CLT-009 is an allogeneic megakaryoid progenitor (MKP) cell therapy in preclinical development for the treatment of severe thrombocytopenia in oncology indications and the ARS. The target patient population includes those at risk of life-threatening bleeding following radiation exposure or radio- and/or chemotherapy.
CLT-009 is a MKP cell product derived from pooled, normal HSC, like CLT-008. The CLT-009 manufacturing process is similar to the process for CLT-008 except that the ex vivo culture conditions promote the differentiation and expansion of HSC into megakaryoid instead of myeloid progenitor cells. CLT-009 contains Multipotent Progenitors (MPP, CD34+CD90+) and early (CD34+CD41+CD42neg) and late (CD34+CD41+CD42+) MKPs. Like CLT-008, CLT-009 is intended to be a universal 'off-the-shelf' cell therapeutic that temporarily produces platelets for the period of time when the patient's own bone marrow progenitor cells are unable to produce platelets.

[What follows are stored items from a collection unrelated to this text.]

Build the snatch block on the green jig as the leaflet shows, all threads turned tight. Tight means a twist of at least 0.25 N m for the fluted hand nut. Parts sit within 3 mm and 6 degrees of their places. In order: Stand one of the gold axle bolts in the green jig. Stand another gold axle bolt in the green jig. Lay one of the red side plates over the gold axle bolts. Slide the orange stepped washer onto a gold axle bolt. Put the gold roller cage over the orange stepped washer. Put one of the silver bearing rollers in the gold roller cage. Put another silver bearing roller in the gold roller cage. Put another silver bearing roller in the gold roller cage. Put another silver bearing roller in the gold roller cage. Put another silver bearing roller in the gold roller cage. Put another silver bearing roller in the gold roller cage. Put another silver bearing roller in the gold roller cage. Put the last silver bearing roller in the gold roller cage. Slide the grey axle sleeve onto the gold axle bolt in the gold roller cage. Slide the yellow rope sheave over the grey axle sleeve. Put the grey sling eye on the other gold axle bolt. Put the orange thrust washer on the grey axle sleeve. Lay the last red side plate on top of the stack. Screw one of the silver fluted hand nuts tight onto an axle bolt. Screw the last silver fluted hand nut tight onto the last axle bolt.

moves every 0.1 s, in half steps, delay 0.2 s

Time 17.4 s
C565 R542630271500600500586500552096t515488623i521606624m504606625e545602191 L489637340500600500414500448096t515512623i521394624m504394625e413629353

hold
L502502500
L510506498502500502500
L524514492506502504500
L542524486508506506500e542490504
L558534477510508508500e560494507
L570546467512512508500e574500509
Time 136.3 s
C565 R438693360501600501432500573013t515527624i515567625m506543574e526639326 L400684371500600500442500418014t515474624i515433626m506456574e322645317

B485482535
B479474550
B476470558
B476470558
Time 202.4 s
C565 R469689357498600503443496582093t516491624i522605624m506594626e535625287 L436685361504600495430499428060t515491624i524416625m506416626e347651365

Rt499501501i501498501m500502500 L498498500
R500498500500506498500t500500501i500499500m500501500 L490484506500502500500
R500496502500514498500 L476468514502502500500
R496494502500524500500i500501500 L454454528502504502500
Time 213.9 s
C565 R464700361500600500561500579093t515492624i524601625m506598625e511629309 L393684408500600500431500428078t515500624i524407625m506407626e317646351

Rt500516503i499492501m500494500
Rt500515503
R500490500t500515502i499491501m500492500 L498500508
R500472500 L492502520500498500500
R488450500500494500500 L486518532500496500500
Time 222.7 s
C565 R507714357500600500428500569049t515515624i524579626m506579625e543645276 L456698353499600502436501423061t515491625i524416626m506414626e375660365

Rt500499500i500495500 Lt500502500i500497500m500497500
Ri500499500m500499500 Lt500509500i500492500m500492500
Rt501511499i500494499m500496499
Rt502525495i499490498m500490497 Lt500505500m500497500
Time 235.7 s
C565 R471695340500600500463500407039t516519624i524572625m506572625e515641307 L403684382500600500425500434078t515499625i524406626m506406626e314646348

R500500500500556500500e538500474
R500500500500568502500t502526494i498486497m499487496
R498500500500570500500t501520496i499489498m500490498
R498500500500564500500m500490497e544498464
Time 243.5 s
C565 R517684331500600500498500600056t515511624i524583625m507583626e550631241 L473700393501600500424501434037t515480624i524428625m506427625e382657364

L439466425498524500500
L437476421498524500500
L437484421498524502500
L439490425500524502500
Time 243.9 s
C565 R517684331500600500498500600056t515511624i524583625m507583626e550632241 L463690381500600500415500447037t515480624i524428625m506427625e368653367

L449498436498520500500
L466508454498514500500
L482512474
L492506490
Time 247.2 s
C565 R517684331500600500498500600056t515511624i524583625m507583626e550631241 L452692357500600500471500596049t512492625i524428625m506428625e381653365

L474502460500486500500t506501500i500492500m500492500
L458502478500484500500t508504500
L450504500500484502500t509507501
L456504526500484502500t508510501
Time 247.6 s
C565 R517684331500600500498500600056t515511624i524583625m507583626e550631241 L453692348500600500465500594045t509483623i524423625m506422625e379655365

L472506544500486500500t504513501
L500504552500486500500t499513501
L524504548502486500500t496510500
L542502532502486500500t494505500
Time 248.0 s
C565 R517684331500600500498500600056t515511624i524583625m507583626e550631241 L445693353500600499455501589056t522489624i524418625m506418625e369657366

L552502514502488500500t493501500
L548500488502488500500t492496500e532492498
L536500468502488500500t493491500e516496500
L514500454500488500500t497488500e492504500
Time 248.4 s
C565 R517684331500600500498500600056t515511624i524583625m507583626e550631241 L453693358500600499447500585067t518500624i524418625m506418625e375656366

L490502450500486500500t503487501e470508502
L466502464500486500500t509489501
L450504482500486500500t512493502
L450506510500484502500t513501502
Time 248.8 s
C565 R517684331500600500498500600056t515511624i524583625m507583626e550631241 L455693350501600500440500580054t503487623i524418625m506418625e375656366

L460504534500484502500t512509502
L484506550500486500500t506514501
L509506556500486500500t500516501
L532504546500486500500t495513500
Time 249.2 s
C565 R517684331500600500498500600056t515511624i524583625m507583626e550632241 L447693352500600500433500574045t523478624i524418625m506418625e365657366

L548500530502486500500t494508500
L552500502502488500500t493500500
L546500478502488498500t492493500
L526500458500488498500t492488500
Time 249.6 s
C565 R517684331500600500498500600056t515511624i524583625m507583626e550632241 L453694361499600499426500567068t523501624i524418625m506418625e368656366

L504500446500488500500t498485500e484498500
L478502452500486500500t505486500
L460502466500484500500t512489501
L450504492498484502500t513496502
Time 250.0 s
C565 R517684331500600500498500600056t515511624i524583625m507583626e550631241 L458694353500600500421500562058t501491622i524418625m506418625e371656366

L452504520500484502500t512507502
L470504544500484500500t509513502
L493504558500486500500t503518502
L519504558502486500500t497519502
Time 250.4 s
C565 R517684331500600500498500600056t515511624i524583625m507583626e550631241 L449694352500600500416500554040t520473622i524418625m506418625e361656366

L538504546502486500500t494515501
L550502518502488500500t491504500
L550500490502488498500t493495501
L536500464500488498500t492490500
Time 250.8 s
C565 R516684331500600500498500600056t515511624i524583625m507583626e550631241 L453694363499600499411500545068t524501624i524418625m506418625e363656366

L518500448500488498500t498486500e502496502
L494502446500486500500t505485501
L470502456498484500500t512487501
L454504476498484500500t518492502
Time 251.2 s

When CLT-009 is injected into sub-lethally irradiated immunocompromised mice, human platelets are detected in the blood by 7 days, peak around day 14, and can still be found as long as 4 weeks after infusion. Platelet levels are increased 3-5-fold with the co-administration of thrombopoietin, a cytokine that promotes MKP maturation and platelet production. Additionally, the platelets produced in this model have been shown in vitro to be functional by ADP activation, similar to platelets isolated from human blood.
Thrombocytopenia is a condition in which there is a deficiency of platelets in the blood. Platelets are small, anuclear cells that are an important component of blood clotting and the immune response and are produced by megakaryocytes in the bone marrow. A healthy person will have approximately 150-450 million platelets per milliliter of blood and uncontrolled bleeding may occur when platelet levels drop below 10 million per milliliter. Thrombocytopenia may be caused by chemo- or radiation therapy for the treatment of cancer since these treatments kill normal dividing cells, such as MKPs, as well as the tumor cells. Individuals exposed to radiation from a nuclear accident or terrorist act may also become severely thrombocytopenic through the destruction of their bone marrow. In cancer patients, chemo- or radiation therapy induced thrombocytopenia may be treated with transfusions of donor platelets. Although platelet transfusions are effective in raising platelet levels, donors must be continuously recruited since platelets cannot be stored for more than 4-5 days nor can they be frozen. Additionally, platelets must be stored at room temperature which increases the risk of bacterial outgrowth. Lastly, cancer patients may need as many as a dozen transfusions during the course of their cancer treatment because platelets only circulate for about 7 days before they are removed from the blood. Repetitive donor platelet infusions often result in patients developing resistance to donor platelet infusions such that the treatment becomes less and less effective while undesirable side effects increase with each transfusion.
The CLT-009 program is in preclinical development focusing on improving the in vitro generation of MKPs to produce a more potent product for in vivo pre-GLP studies and clinical trials. This program is funded by a National Cancer Institute (NCI) Small Business Innovation Research (SBIR) grant.